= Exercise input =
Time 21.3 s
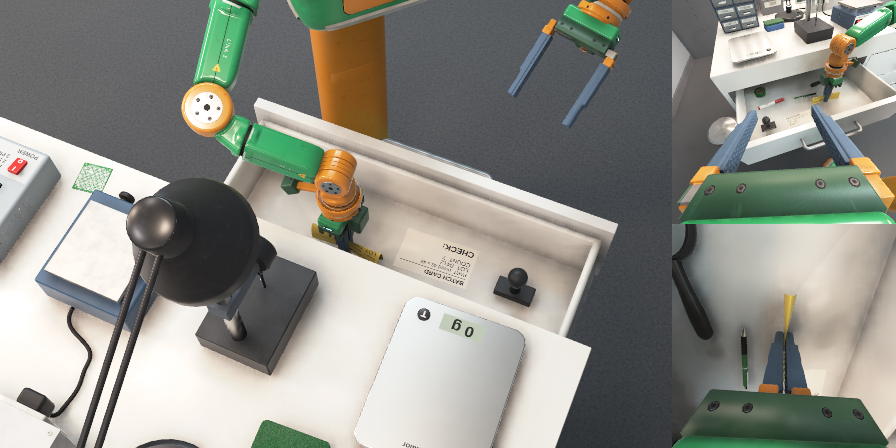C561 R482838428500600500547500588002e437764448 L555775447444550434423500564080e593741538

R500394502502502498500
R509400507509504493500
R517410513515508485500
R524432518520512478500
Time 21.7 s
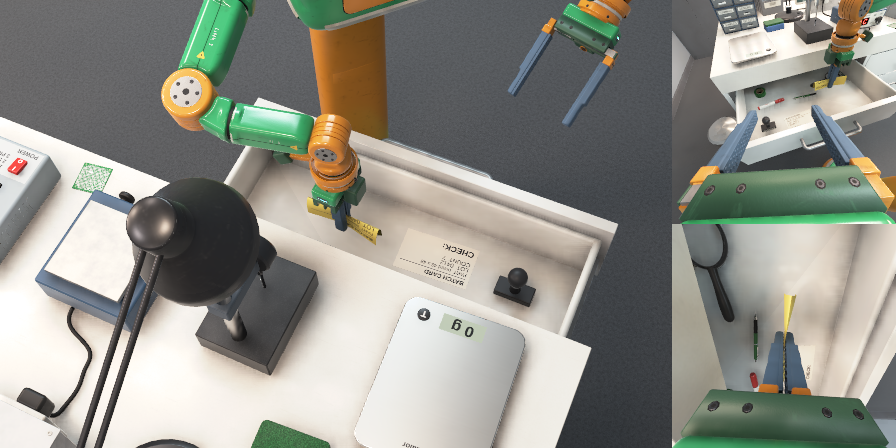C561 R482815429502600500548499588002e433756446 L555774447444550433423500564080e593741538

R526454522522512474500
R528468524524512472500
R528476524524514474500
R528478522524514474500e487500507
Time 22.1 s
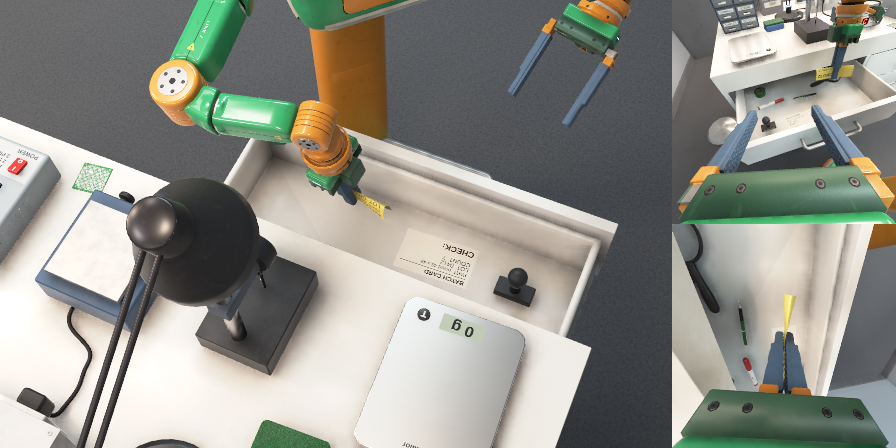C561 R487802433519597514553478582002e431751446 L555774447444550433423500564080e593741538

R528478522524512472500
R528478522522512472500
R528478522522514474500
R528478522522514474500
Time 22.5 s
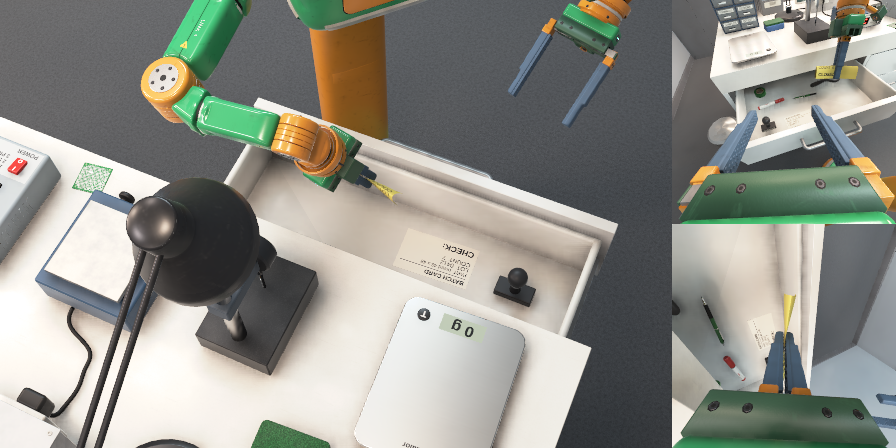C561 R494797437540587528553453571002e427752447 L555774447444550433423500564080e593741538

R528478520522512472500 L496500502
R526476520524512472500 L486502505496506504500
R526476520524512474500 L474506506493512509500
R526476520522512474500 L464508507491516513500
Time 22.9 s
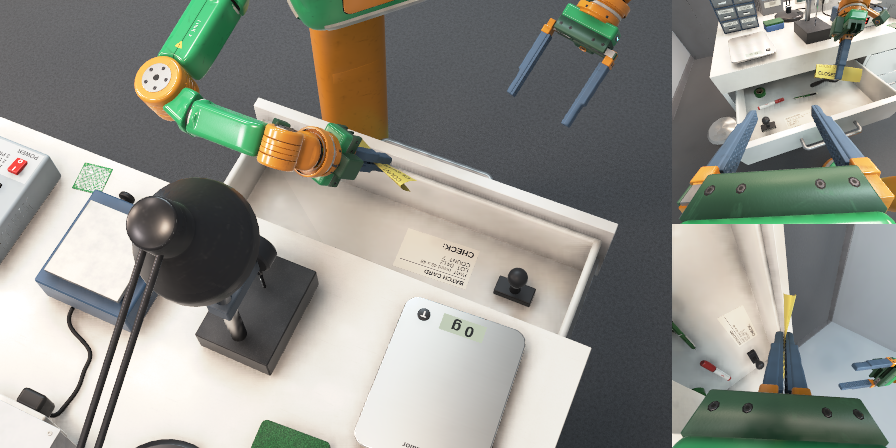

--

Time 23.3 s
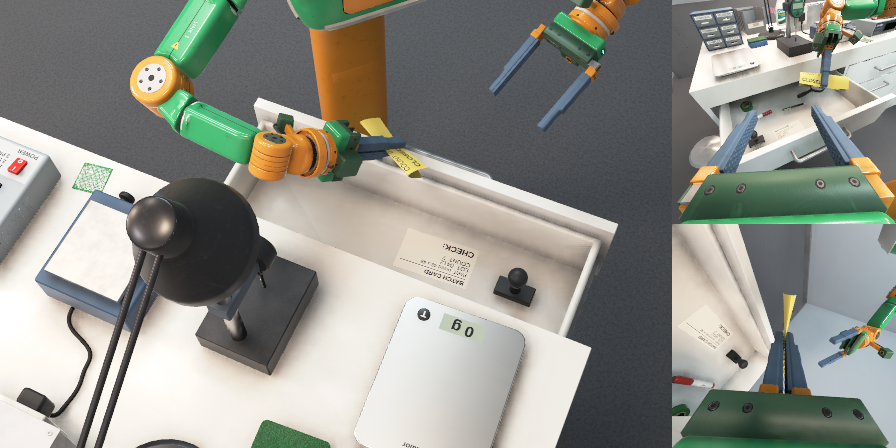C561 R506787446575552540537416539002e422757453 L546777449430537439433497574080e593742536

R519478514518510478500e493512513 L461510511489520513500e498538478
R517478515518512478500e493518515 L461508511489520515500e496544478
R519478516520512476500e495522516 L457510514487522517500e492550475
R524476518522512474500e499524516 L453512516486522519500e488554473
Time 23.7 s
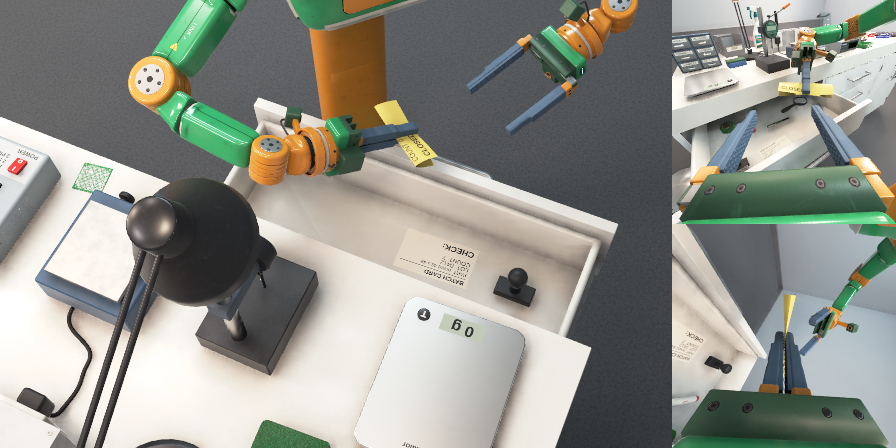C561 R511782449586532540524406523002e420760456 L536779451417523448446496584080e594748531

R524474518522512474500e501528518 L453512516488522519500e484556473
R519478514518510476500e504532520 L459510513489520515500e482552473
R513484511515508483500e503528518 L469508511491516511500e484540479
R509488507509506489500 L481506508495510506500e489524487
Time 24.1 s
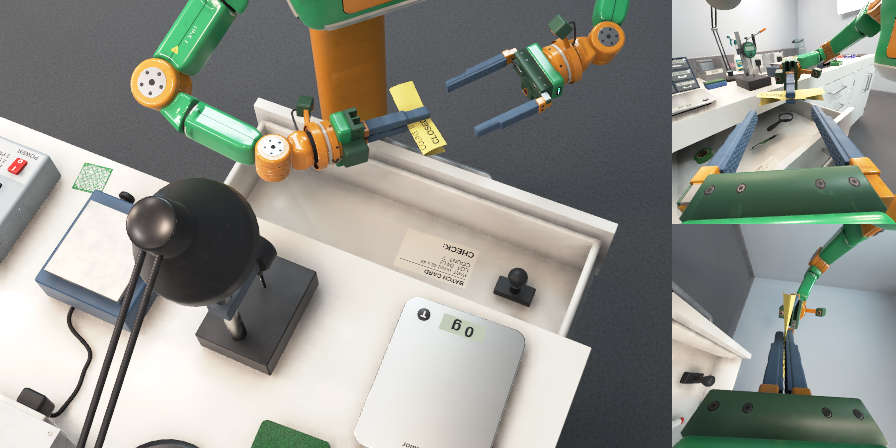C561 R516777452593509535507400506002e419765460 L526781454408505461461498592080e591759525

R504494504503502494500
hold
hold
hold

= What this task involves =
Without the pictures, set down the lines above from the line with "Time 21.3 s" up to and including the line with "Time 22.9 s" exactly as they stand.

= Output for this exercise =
Time 21.3 s
C561 R482838428500600500547500588002e437764448 L555775447444550434423500564080e593741538

R500394502502502498500
R509400507509504493500
R517410513515508485500
R524432518520512478500
Time 21.7 s
C561 R482815429502600500548499588002e433756446 L555774447444550433423500564080e593741538

R526454522522512474500
R528468524524512472500
R528476524524514474500
R528478522524514474500e487500507
Time 22.1 s
C561 R487802433519597514553478582002e431751446 L555774447444550433423500564080e593741538

R528478522524512472500
R528478522522512472500
R528478522522514474500
R528478522522514474500
Time 22.5 s
C561 R494797437540587528553453571002e427752447 L555774447444550433423500564080e593741538

R528478520522512472500 L496500502
R526476520524512472500 L486502505496506504500
R526476520524512474500 L474506506493512509500
R526476520522512474500 L464508507491516513500
Time 22.9 s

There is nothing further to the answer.